The invention relates to a winding mat arrangement (21) provided as a stator winding for a stator, the winding mat arrangement (21) having at least two winding mats (17, 18, 19, 20) which are crossed with one another. The invention also relates to a method for manufacturing a stator.

Description

The invention relates to a winding mat arrangement provided as a stator winding for a stator and to a method for producing a stator.

Methods for producing a stator winding for a stator of an electrical machine, in particular for a motor vehicle, are already known from the prior art.

US 8966742 B2 discloses a method for producing a stator winding for a stator of an electrical machine, in particular for a motor vehicle, wherein at least one strand of the stator winding is positioned in one plane and wherein regions of the strand are bent towards one another along at least one fold line, so that a loop winding results .

US 2019/0260249 A1 discloses a coil for a rotating electrical machine, the coil being mounted in a plurality of slots of a stator core, and the slots being circumferential. An overlapping wave winding coil composed of a coil wire having a plurality of slot receiving portions accommodated in the slots and a plurality of coil end portions connecting the slot receiving portions in a chevron shape side by side outside the slots in an axial direction of the stator core forms the coil. At least two layers of the coil wire are connected by a continuous wire-based connecting portion, folded back in the connecting portion, and stacked.

However, the prior art has the disadvantage that the manufacturing process is always complex.

It is therefore the object of the invention to avoid or at least mitigate the disadvantages of the prior art. In particular, the manufacturing process is to be changed.

In a device of the generic type, this object is achieved according to the invention in that a winding mat arrangement provided for a stator as a stator winding is provided. The winding mat arrangement can then be attached or mounted on the stator body, for example a laminated stator core. The winding mat arrangement has at least two winding mats. The winding mats are crossed with one another.

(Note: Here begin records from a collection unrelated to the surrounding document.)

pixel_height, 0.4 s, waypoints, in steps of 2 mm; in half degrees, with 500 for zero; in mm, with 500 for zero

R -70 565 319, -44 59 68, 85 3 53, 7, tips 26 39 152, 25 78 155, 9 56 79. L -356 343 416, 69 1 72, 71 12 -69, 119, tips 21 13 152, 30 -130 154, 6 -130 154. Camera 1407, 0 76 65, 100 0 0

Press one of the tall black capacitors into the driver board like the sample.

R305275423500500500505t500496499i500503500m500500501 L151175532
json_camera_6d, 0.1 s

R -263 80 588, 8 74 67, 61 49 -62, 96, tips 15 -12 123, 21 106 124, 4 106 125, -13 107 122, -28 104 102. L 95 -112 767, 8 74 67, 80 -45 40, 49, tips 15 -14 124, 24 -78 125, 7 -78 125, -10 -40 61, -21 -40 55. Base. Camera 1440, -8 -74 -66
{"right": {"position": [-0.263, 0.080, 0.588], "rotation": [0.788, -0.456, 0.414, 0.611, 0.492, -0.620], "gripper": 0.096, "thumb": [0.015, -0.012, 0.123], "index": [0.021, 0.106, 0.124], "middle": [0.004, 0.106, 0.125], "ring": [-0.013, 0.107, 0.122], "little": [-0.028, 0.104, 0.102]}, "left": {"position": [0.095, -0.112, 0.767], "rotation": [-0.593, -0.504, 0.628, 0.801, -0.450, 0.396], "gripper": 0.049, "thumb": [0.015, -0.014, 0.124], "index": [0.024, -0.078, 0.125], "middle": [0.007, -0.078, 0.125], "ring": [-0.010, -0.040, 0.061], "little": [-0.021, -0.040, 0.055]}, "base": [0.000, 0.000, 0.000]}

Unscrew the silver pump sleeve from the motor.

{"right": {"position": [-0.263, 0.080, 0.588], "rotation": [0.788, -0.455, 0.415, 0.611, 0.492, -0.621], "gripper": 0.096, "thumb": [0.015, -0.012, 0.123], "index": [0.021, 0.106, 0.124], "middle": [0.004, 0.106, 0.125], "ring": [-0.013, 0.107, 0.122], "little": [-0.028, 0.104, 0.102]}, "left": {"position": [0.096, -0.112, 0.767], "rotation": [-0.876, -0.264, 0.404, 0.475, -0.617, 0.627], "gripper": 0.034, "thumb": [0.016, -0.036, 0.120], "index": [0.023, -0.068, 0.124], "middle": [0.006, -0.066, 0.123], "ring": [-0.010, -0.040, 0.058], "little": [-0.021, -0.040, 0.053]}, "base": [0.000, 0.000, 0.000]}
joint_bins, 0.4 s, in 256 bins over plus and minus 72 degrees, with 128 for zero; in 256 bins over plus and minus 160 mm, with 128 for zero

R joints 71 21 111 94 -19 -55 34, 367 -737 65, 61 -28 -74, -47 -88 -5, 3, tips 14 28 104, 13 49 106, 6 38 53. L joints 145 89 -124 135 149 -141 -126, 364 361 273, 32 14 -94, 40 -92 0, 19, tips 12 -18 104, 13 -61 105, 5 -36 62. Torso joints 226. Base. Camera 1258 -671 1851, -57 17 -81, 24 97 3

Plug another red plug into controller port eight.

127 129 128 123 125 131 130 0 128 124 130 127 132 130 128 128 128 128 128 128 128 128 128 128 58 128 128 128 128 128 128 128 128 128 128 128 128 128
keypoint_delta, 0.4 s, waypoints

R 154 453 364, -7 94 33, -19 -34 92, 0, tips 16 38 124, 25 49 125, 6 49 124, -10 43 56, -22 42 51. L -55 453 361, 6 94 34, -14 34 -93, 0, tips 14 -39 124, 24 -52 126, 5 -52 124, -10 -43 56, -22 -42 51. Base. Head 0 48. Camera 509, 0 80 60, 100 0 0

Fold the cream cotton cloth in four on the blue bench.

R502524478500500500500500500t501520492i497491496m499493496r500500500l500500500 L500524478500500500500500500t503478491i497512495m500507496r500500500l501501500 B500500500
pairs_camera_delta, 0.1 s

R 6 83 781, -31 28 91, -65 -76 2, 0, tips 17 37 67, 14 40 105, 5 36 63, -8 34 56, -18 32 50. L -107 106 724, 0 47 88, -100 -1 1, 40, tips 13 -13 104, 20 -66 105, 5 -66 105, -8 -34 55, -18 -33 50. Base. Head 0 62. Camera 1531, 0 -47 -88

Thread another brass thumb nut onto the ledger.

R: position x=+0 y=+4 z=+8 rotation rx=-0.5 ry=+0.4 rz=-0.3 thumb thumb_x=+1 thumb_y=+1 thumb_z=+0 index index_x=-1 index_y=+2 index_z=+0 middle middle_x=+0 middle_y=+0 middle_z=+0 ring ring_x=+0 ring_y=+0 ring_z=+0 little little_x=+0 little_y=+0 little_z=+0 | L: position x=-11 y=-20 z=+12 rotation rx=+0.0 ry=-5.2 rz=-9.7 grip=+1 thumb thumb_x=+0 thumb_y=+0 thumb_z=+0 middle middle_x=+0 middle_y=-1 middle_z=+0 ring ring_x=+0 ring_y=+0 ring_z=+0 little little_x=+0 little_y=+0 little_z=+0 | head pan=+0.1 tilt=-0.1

This allows the production process to be parallelized by providing the winding mats, which are more time-consuming to manufacture than the joining of the winding mats in a final step before they are applied to a stator body. Here, the crossing can be understood to mean that a first part of one winding mat is above / below the other winding mat and a second part is below / above the other winding mat.

In particular, the at least two winding mats can be joined together. This can be a simple turning process or folding process in order to join the at least two winding mats together.

The at least two winding mats can represent an X shape in a sectional plane. The cutting plane can be a longitudinal direction in relation to a winding direction for winding the winding mat arrangement onto the stator. This principle can also be used for more than two winding mats.

In addition, each of the at least two winding mats can have corrugated wire windings. The number of wire wave windings of each winding mat can be the same. A simple configuration of a wave winding mat arrangement for use for winding onto a stator body can thus be produced from a plurality of wave winding mats.

Furthermore, connections of the at least two winding mats can be arranged next to one another. If the wave winding mat arrangement lies on a shelf, the connections of the respective wave winding mats can be arranged at a distance from one another / one above the other. The connections can form a matrix that enables a phase assignment plan to be used.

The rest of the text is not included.